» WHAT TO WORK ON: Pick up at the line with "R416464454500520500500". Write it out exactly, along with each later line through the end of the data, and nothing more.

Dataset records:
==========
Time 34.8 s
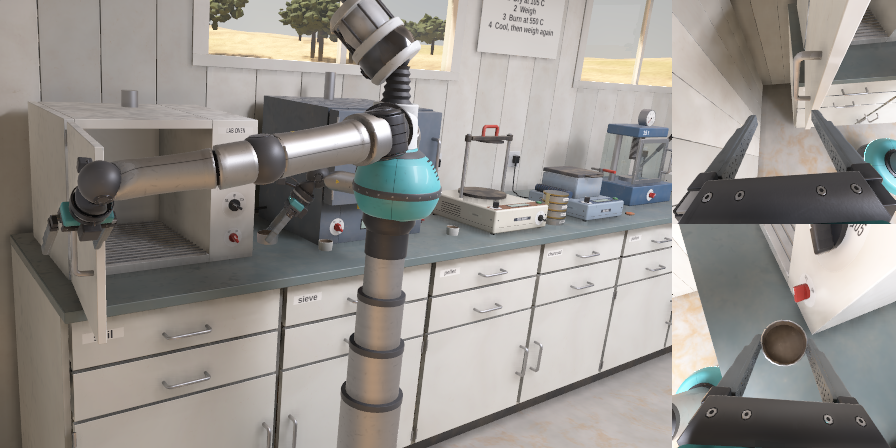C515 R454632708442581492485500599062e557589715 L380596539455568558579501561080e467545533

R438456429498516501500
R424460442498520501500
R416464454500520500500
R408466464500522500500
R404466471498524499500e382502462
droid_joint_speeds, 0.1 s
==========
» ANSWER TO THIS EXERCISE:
R416464454500520500500
R408466464500522500500
R404466471498524499500e382502462
droid_joint_speeds, 0.1 s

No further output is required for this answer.